Thursday, February 26, 2009

Camera trapping science and tigers

K. Ullas Karanth and James D. Nichols have produced an 8-part instructional series about monitoring tiger populations.

You can watch it here on You Tube.

The footage and animations are excellent, and three chapters deal with the use of camera traps.

It all builds on the efforts of Karanth and Nichols who have been worked hard over the past 3 decades to introduce science into the business of estimating wild tiger populations.

While few readers of this blog will ever have occasion to use the method, the camera trapping chapters are well worth viewing to appreciate the painstaking effort that goes into wildlife population estimation.

It's not quite as simple or easy as the general public, politicians, and most outdoors folks would like to believe.

But hey, you can trust the results.

Sunday, February 22, 2009

The not-so-giant Sulawesi civet--Part 2

[Macrogalidia approaches the camera trap]

"Macro" eventually made an appearance, and was even curious about the camera, but we didn't have the satisfaction of knowing this until we were back in the states and had the film developed. 

However, our spirits were buoyed whenever we checked the camera's film counter. Sometimes a 36-exposure roll was exposed in a couple days. 

What we eventually learned was that most of those exposures were made by night flying moths and falling leaves. They had all passed through the 6-foot pencil-thick beam of light between the sensor and reflector.  (See this post for camera details.)


[the camera trap: Nikon FE and flash housed in a wooden case 
and wired to an external photoelectric trigger.] 

We baited the site with a live chicken, tethered above but just beyond the sensor's beam. 

[Ken Lang and CW preparing the site, photo by Larry Collins]

We hauled 20 lbs of river sand and spread it on the trail so we could see tracks.

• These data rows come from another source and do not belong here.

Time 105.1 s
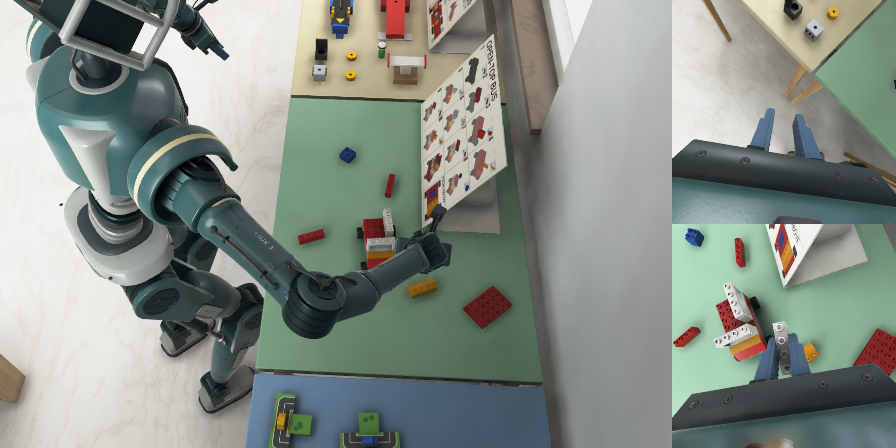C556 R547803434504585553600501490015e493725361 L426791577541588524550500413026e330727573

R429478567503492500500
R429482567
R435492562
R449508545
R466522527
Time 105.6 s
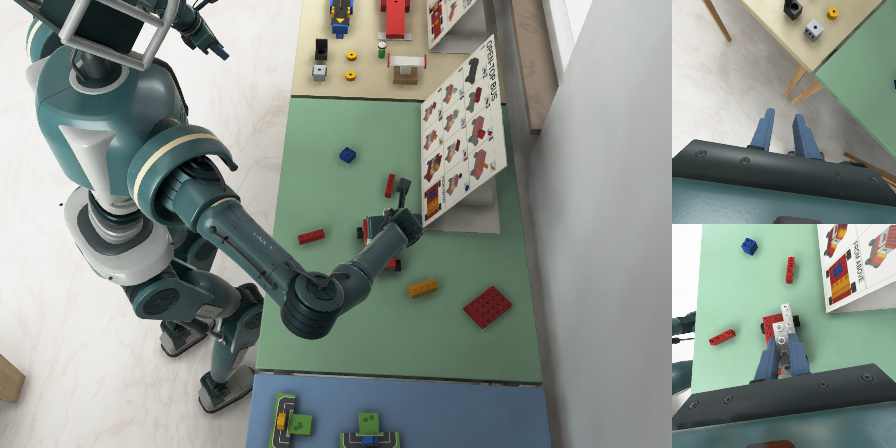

The final incentive was a ripe banana hung on the tree in the background.   

It was a time consuming process, and checking the cam required a 1000 ft climb from Watling's hut on the Mewe River to the game trail on the ridge. 

[CW testing the photoelectric beam alignment]

The civet came and fetched the banana. 





Then it killed and ate the chicken.



In 1999 or so, a film maker from New Zealand wrote to me and proposed a documentary on Macro.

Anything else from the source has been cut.